Life begins at 60. This is true for many public sector employees and bureaucrats who joined the corporate sector after retirement and are earning more than three to four times of what they did in their last-held government posts.
And they swap their trademark white ambassadors for
fancy sedans or luxury cars.
When RS Sharma retired as the chairman of India's largest public sector company, ONGC two years back, when his annual salary package was about Rs. 60 lakh. After a short cooling-off period, he joined as the Southwest Asia head of Lloyd's Register, a global business insurance company, and now earns more than Rs. 2 crore a year. That's a three-fold rise.
Sharma said he was flooded with offers from the likes of Reliance, Essar and the Hindujuas after retirement. "But I wanted to give myself a year of cooling off before I started again."
Sharma is not alone. In the past five years, people like him jumping ship from the public sector to lucrative offers is on the rise. Some do it even before the official age of retirement. In fact, that is the emerging trend (See graphic)
"Private sector acknowledges leadership and competence and so the offers vary anywhere between Rs. 1 crore and 4 crore per annum and some even more," said a top corporate executive.
"Earlier bureaucrats use to look at joining the private sector only after they retired but there are many now at a senior level who are ready to take risks and leave the power and charms offered by civil services," said the HR head of a leading corporate house.
"The domain experience, talent, corporate governance, you name it and they bring along," said Adi Malia, group president, HR at the Essar Group, which employs half-a-dozen former public sector or government leaders.

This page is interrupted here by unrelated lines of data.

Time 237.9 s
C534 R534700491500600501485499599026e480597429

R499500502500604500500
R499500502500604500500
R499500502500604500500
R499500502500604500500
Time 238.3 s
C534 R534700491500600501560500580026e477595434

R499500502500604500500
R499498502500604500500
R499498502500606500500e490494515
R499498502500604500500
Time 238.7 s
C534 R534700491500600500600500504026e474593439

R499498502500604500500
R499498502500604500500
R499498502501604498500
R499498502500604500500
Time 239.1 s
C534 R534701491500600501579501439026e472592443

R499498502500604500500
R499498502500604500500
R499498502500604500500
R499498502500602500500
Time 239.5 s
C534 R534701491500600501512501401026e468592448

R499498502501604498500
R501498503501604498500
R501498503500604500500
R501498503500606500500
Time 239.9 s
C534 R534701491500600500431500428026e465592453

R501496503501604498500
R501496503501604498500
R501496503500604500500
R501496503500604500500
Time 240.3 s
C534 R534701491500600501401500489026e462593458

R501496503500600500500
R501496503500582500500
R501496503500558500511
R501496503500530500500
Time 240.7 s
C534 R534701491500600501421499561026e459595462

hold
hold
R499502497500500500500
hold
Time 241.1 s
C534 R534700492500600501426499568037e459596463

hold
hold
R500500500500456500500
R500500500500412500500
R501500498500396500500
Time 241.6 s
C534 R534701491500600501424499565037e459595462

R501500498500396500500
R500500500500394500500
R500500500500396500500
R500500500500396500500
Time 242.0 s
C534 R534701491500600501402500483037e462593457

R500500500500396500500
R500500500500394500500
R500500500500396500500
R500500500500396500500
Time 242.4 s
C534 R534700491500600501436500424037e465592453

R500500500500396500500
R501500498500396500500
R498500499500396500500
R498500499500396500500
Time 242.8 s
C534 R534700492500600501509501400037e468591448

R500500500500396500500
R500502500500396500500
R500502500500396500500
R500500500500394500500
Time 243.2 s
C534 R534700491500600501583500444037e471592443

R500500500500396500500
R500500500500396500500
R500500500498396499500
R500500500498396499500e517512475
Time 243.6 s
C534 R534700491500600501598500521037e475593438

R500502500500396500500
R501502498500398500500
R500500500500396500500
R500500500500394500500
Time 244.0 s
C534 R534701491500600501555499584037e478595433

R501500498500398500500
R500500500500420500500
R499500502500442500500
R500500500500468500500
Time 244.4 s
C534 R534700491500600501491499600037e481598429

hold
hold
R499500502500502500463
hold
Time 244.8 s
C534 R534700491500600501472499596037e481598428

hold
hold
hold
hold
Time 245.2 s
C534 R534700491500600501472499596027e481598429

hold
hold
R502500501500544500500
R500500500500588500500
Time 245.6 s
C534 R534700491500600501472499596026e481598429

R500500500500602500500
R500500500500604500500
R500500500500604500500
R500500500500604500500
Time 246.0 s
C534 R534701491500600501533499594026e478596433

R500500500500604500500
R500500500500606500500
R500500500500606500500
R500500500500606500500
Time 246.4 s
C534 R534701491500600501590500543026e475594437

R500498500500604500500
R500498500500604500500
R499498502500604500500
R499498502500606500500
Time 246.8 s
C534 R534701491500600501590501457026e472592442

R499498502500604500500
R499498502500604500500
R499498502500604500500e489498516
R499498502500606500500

Among the early jumpers are Prabh Das who left as joint secretary (refineries) in the petroleum ministry to join steel czar LN Mittal's energy business as MD of HPCL-Mittal Energy Ltd. Das is the man who steered the Rs. 20,000-crore plus Bathinda refinery project in Punjab.
There are risks involved in leaving the government, particularly in foregoing some pension and medical benefits, but the money is a big lure.
Rajiv Talwar 58, executive director at realty major DLF resigned from the government in 2006 when he was the additional director-general in the ministry of tourism to join DLF.
"There is a huge pool of talent inside and even if 10% of this moves out to the private sector, there will still be a lot of talent left to serve the government…but the shift should be when you are happy with the system and not otherwise," Talwar told HT.
IAS officer Ashok Kumar Khurana left as additional secretary in the power ministry to join the Jai Prakash Group's JPSK Sports Ltd's as vice-chairman to steer its Formula 1 track project in Greater Noida and is now director-general of industry lobby group Associated Power Producers association.
"It's not always the money. Some do it for personal reasons to avoid frequent transfers to remote places," Khurana told HT.
The list of hoppers includes NTPC's human resources head KK Sinha who joined Reliance ADAG, former MRPL finance director Lali Gupta who is now MD at Essar Oil and SAIL's Malay Mukerjee who is part of L.N. Mittal's steel empire.
The list gets longer as levels below the CXO are considered. But the trend is clear. Sarkari leadership is no longer the be-all and end-all.